Since the onset of the AI chatbot boom, tech companies, insurance industry mouthpieces, and healthcare administrators have spun a yarn that introducing AI to healthcare is a surefire way to lower costs for patients.
Mario Schlosser, co-founder and chief technical officer of the medical insurer Oscar Health, has stated that AI was the “only way” to reduce the cost of seeing a doctor in the US over the next three to five years. In 2024, a report by the analyst firm McKinsey argued that AI could generate healthcare savings “as high as $360 billion annually.”
Not only have those bold pronouncements fallen flat, but it sounds like the exact opposite is true. In reality, both hospital administrators and health insurers agree that AI tools have caused health care costs to rise, according to healthcare industry publication Stat.
The main issue revolves around AI “scribes,” which are tools that transcribe live doctor-patient conversations into clinical notes. These scribes, healthcare insiders told the publication, have not translated into financial savings more broadly.
“Right now, ambient scribes are inflationary, and that’s a problem,” Caroline Pearson, executive director at Peterson Health Technology Institute told Stat. “We need technology to help us lower health care costs.”
There are three main causes. The first has to do with the notes themselves. Burnt-out doctors used to take shortcuts on paperwork, writing only the bare-bones notes before sending them off to billings. That meant they were getting paid for “simple” visits, even for cases that are actually complicated.
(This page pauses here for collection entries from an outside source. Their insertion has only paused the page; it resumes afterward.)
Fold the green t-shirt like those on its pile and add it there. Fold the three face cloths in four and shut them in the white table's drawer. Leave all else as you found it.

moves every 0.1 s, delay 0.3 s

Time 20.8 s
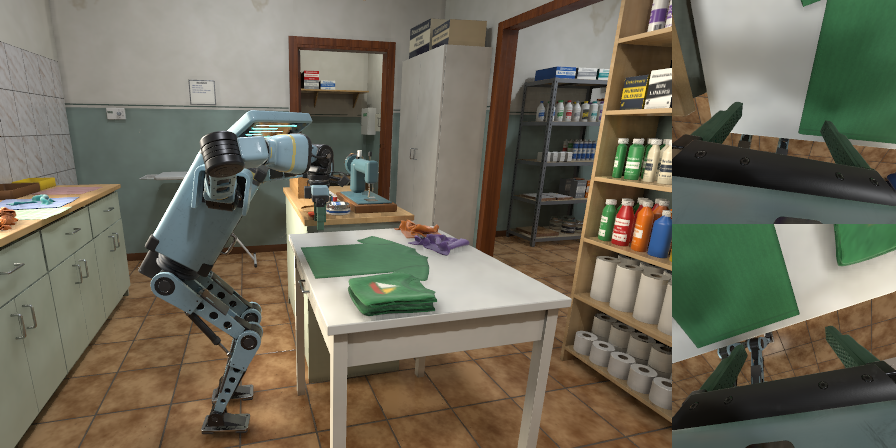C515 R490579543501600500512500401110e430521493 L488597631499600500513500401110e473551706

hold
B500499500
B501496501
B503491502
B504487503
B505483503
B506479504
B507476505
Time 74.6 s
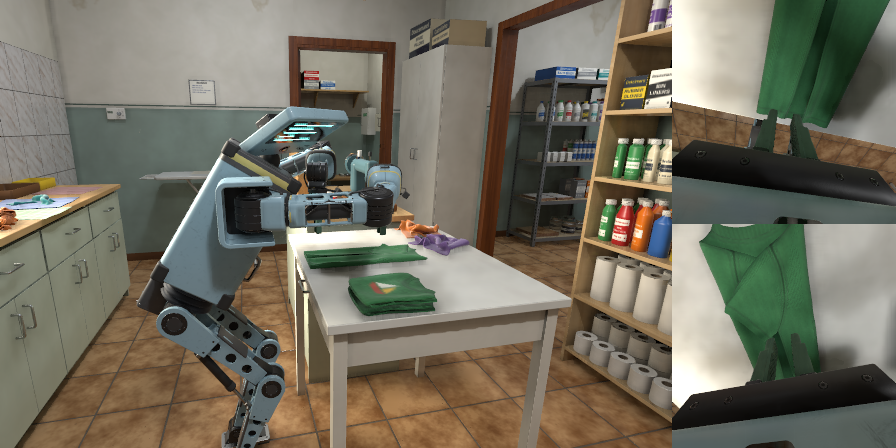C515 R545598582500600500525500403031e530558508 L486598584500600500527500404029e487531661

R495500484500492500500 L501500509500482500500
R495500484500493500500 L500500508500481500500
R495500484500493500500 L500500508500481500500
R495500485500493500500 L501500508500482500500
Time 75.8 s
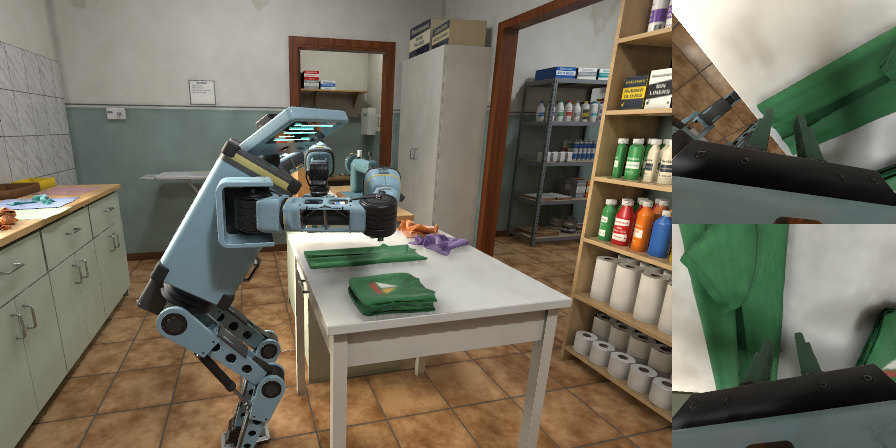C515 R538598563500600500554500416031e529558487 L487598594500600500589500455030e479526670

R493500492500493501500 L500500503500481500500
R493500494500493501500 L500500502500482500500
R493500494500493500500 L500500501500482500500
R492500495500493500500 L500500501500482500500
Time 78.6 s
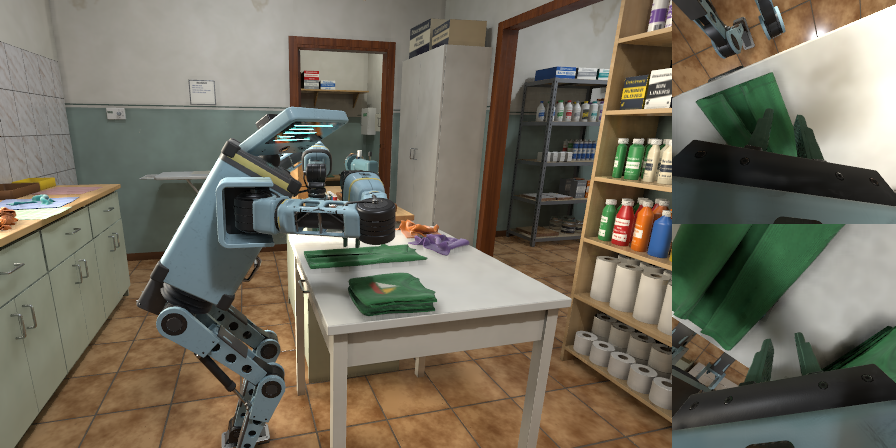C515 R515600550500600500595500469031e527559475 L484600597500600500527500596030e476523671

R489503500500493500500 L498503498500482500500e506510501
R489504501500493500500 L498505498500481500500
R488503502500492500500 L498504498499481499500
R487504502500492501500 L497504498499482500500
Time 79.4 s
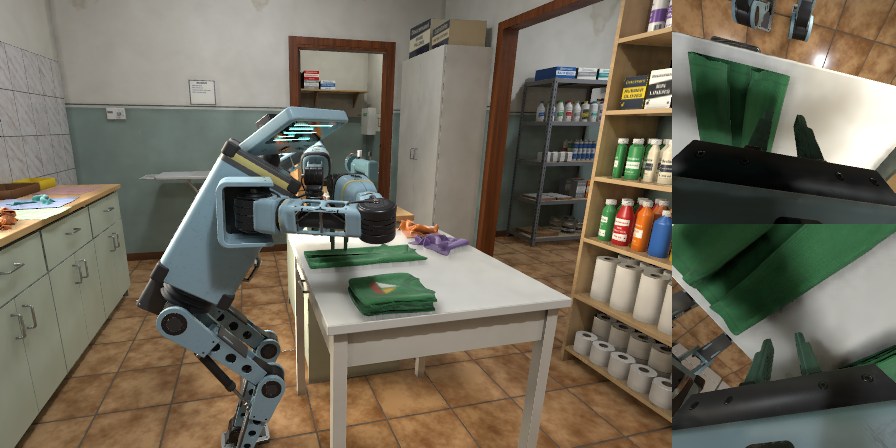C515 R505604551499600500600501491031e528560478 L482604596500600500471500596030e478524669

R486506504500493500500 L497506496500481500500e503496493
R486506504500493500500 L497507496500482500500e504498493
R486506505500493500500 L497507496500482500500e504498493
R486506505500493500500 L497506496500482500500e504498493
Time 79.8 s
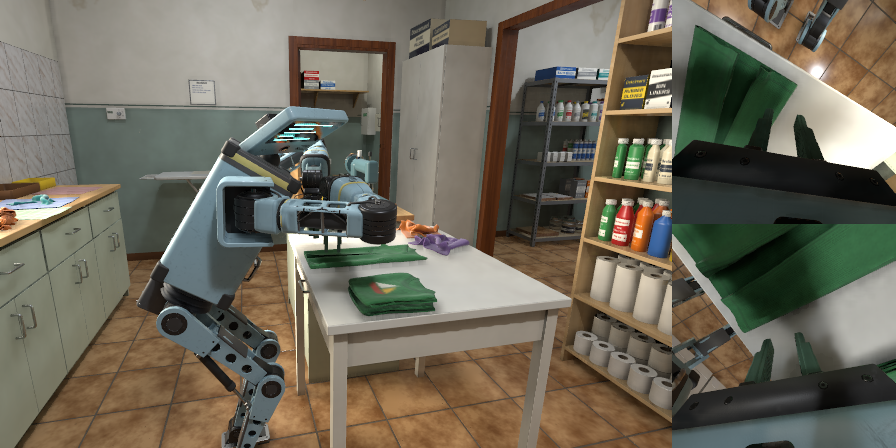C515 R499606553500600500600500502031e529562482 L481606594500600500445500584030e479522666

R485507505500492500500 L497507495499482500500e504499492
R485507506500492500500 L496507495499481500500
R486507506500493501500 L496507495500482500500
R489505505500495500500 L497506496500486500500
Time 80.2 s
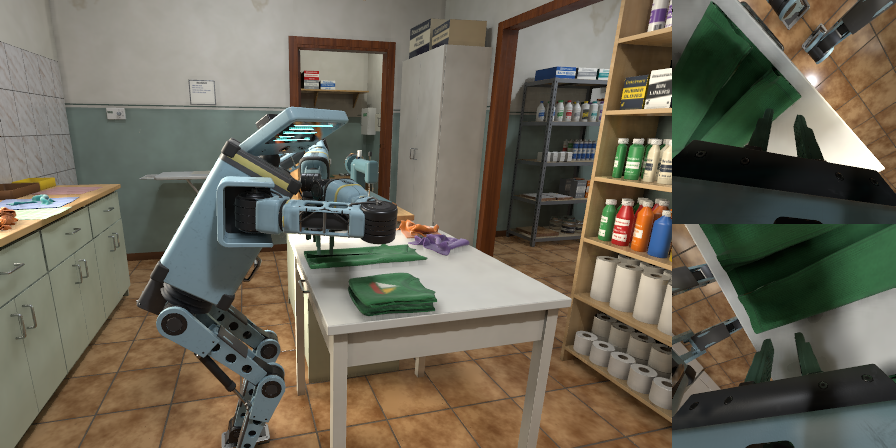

Now that AI is around to record every last detail, many visits are being rated at a higher complexity level, which is used to justify higher billing rates.
The second has to do with software frequently “nudging” doctors to add diagnoses they discussed but didn’t jot down. “Now you have a tool that’s saying, ‘hey, you talking about their UTI, but you didn’t add it to your visit diagnosis. Do you want to add it now?'” chief medical information officer of FMOL Health Bobby DuPre told Stat.
Third is straight up volume — when doctors aren’t stuck typing notes, they have time for more visits. At DuPre’s FMOL, for example, clinicians using AI scribes saw 22 percent more patients overall. As the executive puts it, the “more people they see, the more payment they get.”
All of this has compounded into a system where the tools that were supposed to make healthcare more affordable have actually had the opposite effect — a potent reminder that no technology can magically solve the tension between healthcare driven by profit, and the basic human need for affordable care.